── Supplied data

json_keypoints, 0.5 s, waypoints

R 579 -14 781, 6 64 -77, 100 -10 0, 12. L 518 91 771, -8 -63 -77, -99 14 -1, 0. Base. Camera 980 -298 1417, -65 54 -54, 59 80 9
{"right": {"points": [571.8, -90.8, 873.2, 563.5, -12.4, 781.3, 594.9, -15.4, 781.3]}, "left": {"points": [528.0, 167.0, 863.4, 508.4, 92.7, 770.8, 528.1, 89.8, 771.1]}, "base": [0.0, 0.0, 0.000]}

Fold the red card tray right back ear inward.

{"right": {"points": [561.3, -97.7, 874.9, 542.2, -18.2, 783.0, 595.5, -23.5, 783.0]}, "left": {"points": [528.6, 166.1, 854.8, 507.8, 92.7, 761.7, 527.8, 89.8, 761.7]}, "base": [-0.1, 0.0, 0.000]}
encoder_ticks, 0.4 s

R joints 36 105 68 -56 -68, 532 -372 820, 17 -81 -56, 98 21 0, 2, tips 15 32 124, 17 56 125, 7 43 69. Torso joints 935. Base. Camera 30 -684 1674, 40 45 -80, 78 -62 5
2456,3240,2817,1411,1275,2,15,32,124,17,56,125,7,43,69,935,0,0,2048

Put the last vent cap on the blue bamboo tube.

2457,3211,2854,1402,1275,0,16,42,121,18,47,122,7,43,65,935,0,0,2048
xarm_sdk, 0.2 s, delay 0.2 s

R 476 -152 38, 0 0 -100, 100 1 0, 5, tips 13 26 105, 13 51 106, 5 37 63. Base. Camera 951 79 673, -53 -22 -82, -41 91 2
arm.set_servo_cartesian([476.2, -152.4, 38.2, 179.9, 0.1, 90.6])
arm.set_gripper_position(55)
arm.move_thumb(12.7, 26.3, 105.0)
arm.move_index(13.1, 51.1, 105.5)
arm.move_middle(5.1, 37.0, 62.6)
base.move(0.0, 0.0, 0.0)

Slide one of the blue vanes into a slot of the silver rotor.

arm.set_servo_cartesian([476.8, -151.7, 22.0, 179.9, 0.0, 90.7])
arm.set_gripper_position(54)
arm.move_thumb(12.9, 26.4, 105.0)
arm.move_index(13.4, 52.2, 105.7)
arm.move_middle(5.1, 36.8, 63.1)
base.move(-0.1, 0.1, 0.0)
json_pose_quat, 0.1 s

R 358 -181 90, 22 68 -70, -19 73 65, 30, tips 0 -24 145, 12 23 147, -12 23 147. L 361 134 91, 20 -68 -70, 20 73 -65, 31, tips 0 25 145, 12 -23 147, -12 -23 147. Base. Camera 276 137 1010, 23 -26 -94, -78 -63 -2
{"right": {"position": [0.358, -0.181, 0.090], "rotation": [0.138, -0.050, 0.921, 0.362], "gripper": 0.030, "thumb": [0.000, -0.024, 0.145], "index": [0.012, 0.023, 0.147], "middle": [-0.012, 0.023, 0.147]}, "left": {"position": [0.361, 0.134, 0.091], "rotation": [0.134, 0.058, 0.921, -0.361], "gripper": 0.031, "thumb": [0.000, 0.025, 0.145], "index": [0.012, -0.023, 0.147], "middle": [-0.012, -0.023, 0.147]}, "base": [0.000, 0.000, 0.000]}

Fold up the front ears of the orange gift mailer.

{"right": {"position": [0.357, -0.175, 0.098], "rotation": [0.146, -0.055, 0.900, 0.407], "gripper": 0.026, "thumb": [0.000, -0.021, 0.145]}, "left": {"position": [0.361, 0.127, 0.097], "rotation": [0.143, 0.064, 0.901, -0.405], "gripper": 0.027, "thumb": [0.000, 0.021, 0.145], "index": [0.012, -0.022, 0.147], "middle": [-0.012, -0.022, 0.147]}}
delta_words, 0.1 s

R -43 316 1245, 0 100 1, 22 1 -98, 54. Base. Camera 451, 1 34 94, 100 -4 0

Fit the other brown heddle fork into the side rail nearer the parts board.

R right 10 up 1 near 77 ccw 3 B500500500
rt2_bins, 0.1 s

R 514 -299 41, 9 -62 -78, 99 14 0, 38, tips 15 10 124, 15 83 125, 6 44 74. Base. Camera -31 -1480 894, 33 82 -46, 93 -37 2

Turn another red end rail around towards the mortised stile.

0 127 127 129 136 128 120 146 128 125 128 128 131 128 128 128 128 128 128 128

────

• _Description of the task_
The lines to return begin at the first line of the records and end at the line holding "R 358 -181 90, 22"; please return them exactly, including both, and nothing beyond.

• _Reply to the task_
json_keypoints, 0.5 s, waypoints

R 579 -14 781, 6 64 -77, 100 -10 0, 12. L 518 91 771, -8 -63 -77, -99 14 -1, 0. Base. Camera 980 -298 1417, -65 54 -54, 59 80 9
{"right": {"points": [571.8, -90.8, 873.2, 563.5, -12.4, 781.3, 594.9, -15.4, 781.3]}, "left": {"points": [528.0, 167.0, 863.4, 508.4, 92.7, 770.8, 528.1, 89.8, 771.1]}, "base": [0.0, 0.0, 0.000]}

Fold the red card tray right back ear inward.

{"right": {"points": [561.3, -97.7, 874.9, 542.2, -18.2, 783.0, 595.5, -23.5, 783.0]}, "left": {"points": [528.6, 166.1, 854.8, 507.8, 92.7, 761.7, 527.8, 89.8, 761.7]}, "base": [-0.1, 0.0, 0.000]}
encoder_ticks, 0.4 s

R joints 36 105 68 -56 -68, 532 -372 820, 17 -81 -56, 98 21 0, 2, tips 15 32 124, 17 56 125, 7 43 69. Torso joints 935. Base. Camera 30 -684 1674, 40 45 -80, 78 -62 5
2456,3240,2817,1411,1275,2,15,32,124,17,56,125,7,43,69,935,0,0,2048

Put the last vent cap on the blue bamboo tube.

2457,3211,2854,1402,1275,0,16,42,121,18,47,122,7,43,65,935,0,0,2048
xarm_sdk, 0.2 s, delay 0.2 s

R 476 -152 38, 0 0 -100, 100 1 0, 5, tips 13 26 105, 13 51 106, 5 37 63. Base. Camera 951 79 673, -53 -22 -82, -41 91 2
arm.set_servo_cartesian([476.2, -152.4, 38.2, 179.9, 0.1, 90.6])
arm.set_gripper_position(55)
arm.move_thumb(12.7, 26.3, 105.0)
arm.move_index(13.1, 51.1, 105.5)
arm.move_middle(5.1, 37.0, 62.6)
base.move(0.0, 0.0, 0.0)

Slide one of the blue vanes into a slot of the silver rotor.

arm.set_servo_cartesian([476.8, -151.7, 22.0, 179.9, 0.0, 90.7])
arm.set_gripper_position(54)
arm.move_thumb(12.9, 26.4, 105.0)
arm.move_index(13.4, 52.2, 105.7)
arm.move_middle(5.1, 36.8, 63.1)
base.move(-0.1, 0.1, 0.0)
json_pose_quat, 0.1 s

R 358 -181 90, 22 68 -70, -19 73 65, 30, tips 0 -24 145, 12 23 147, -12 23 147. L 361 134 91, 20 -68 -70, 20 73 -65, 31, tips 0 25 145, 12 -23 147, -12 -23 147. Base. Camera 276 137 1010, 23 -26 -94, -78 -63 -2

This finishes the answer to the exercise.